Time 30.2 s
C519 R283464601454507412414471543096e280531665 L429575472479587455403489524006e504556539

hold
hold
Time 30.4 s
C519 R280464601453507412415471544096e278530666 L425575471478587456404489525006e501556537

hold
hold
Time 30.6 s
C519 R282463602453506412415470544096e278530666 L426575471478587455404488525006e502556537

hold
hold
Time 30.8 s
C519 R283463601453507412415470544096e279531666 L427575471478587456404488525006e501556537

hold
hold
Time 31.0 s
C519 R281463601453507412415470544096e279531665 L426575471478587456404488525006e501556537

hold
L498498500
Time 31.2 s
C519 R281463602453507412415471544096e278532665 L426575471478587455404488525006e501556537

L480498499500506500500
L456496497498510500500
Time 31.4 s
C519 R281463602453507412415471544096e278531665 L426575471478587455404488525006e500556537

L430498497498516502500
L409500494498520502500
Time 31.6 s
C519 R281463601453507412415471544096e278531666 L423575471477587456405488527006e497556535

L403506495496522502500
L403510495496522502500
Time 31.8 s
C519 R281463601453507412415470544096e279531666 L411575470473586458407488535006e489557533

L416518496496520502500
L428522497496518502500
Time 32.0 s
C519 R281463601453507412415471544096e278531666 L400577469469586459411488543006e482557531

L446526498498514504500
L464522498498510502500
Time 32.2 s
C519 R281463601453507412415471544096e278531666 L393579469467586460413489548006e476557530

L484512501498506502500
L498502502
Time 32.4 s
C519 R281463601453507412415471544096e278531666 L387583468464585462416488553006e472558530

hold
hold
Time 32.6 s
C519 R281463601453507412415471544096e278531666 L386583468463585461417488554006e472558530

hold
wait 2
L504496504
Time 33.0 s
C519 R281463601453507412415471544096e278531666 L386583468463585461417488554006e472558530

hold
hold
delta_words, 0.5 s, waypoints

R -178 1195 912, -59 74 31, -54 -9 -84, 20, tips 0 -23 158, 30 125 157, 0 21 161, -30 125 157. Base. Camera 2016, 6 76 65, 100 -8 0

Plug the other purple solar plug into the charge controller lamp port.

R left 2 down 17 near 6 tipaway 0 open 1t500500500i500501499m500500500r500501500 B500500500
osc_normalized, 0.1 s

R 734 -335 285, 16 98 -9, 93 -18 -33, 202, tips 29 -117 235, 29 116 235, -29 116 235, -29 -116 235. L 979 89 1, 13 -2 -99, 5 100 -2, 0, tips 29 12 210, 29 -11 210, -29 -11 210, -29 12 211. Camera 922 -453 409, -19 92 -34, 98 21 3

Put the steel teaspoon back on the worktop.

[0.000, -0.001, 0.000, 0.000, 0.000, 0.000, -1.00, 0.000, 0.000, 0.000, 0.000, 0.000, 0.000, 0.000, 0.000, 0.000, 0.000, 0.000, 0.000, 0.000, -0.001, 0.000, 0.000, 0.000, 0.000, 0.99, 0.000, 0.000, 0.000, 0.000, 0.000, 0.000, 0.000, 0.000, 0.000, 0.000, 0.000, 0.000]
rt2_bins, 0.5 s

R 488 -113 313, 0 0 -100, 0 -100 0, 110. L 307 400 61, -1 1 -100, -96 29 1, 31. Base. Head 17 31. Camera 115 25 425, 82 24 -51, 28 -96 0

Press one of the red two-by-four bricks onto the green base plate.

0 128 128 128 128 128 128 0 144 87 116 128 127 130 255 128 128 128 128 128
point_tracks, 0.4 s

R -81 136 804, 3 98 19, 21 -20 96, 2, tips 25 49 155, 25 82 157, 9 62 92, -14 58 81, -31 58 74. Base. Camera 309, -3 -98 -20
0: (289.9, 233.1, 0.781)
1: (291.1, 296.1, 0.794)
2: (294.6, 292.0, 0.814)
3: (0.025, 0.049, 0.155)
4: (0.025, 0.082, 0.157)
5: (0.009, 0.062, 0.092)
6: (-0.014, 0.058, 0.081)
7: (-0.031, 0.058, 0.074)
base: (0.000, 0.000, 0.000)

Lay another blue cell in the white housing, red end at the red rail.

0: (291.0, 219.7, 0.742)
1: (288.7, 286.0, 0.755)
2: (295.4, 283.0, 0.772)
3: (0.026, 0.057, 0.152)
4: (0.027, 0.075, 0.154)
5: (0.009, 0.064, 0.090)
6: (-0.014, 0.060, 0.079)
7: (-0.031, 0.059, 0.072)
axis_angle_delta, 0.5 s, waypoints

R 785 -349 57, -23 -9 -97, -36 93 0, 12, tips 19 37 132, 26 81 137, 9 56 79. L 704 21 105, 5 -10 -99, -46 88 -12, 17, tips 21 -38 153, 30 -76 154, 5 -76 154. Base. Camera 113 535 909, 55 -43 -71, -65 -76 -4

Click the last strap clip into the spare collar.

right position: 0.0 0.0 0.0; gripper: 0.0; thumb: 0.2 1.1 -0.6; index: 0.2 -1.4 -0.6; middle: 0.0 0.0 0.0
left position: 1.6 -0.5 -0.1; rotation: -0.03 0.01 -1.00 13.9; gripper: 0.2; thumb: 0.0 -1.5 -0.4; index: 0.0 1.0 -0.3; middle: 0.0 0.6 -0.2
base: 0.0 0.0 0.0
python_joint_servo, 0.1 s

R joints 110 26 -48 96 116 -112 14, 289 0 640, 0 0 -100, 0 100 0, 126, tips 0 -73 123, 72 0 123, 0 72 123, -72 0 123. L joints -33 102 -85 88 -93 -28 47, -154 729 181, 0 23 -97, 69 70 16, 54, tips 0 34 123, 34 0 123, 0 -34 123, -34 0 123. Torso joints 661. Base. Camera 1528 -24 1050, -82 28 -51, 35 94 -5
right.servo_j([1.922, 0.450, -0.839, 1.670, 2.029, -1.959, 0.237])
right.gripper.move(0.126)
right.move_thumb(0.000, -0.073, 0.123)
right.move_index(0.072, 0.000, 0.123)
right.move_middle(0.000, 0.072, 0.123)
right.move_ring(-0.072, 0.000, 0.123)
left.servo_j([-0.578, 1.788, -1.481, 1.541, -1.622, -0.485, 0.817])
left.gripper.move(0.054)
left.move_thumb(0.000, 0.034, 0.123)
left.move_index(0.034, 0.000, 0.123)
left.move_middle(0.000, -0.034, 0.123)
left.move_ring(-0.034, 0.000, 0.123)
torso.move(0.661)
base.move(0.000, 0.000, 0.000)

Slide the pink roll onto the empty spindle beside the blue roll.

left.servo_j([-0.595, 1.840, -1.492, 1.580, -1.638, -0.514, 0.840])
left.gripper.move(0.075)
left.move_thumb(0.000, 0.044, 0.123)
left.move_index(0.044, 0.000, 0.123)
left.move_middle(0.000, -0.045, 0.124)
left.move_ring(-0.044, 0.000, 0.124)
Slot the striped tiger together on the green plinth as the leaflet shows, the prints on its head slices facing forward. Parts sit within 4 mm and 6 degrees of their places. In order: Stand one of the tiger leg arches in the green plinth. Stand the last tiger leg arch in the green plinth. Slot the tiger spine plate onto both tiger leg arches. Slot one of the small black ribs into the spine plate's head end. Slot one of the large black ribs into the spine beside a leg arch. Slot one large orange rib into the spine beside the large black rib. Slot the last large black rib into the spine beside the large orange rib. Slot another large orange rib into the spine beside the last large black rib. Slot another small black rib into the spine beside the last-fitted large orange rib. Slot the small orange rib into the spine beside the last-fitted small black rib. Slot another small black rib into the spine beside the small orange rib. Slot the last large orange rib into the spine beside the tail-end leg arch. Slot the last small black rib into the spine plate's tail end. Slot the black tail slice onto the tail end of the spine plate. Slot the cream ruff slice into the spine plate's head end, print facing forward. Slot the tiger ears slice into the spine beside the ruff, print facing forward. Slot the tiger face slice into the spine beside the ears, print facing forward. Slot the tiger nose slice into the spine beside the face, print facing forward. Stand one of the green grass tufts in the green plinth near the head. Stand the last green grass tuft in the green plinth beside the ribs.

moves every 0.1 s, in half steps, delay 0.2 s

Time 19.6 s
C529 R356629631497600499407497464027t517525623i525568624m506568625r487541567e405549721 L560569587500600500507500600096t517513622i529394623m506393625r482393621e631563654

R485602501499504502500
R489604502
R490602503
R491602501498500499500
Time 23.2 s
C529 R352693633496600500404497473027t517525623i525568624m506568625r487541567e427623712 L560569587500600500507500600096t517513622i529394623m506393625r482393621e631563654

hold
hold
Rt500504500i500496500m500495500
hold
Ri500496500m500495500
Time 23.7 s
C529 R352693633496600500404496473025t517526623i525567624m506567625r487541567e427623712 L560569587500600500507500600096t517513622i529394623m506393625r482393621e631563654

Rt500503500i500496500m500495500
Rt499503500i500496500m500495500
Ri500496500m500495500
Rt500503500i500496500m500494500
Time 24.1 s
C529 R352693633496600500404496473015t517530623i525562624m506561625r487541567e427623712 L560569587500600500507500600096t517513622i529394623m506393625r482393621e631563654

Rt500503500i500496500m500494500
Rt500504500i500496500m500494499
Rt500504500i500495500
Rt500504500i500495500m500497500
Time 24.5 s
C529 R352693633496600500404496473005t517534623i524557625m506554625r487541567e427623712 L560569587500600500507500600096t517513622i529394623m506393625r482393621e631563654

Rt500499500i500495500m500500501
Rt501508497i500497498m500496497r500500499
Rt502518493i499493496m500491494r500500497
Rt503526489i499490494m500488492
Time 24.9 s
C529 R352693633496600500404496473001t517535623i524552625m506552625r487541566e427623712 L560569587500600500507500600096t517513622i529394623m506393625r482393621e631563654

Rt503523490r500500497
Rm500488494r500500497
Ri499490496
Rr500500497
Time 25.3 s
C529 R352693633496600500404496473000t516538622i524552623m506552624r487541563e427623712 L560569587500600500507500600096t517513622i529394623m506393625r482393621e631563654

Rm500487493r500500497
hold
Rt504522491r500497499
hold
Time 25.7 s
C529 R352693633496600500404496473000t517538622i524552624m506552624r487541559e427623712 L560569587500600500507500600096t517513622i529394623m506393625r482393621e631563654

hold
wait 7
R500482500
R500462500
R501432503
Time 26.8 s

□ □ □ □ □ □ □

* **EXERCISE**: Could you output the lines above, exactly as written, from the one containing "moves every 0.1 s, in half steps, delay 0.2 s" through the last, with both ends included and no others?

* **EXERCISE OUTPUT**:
moves every 0.1 s, in half steps, delay 0.2 s

Time 19.6 s
C529 R356629631497600499407497464027t517525623i525568624m506568625r487541567e405549721 L560569587500600500507500600096t517513622i529394623m506393625r482393621e631563654

R485602501499504502500
R489604502
R490602503
R491602501498500499500
Time 23.2 s
C529 R352693633496600500404497473027t517525623i525568624m506568625r487541567e427623712 L560569587500600500507500600096t517513622i529394623m506393625r482393621e631563654

hold
hold
Rt500504500i500496500m500495500
hold
Ri500496500m500495500
Time 23.7 s
C529 R352693633496600500404496473025t517526623i525567624m506567625r487541567e427623712 L560569587500600500507500600096t517513622i529394623m506393625r482393621e631563654

Rt500503500i500496500m500495500
Rt499503500i500496500m500495500
Ri500496500m500495500
Rt500503500i500496500m500494500
Time 24.1 s
C529 R352693633496600500404496473015t517530623i525562624m506561625r487541567e427623712 L560569587500600500507500600096t517513622i529394623m506393625r482393621e631563654

Rt500503500i500496500m500494500
Rt500504500i500496500m500494499
Rt500504500i500495500
Rt500504500i500495500m500497500
Time 24.5 s
C529 R352693633496600500404496473005t517534623i524557625m506554625r487541567e427623712 L560569587500600500507500600096t517513622i529394623m506393625r482393621e631563654

Rt500499500i500495500m500500501
Rt501508497i500497498m500496497r500500499
Rt502518493i499493496m500491494r500500497
Rt503526489i499490494m500488492
Time 24.9 s
C529 R352693633496600500404496473001t517535623i524552625m506552625r487541566e427623712 L560569587500600500507500600096t517513622i529394623m506393625r482393621e631563654

Rt503523490r500500497
Rm500488494r500500497
Ri499490496
Rr500500497
Time 25.3 s
C529 R352693633496600500404496473000t516538622i524552623m506552624r487541563e427623712 L560569587500600500507500600096t517513622i529394623m506393625r482393621e631563654

Rm500487493r500500497
hold
Rt504522491r500497499
hold
Time 25.7 s
C529 R352693633496600500404496473000t517538622i524552624m506552624r487541559e427623712 L560569587500600500507500600096t517513622i529394623m506393625r482393621e631563654

hold
wait 7
R500482500
R500462500
R501432503
Time 26.8 s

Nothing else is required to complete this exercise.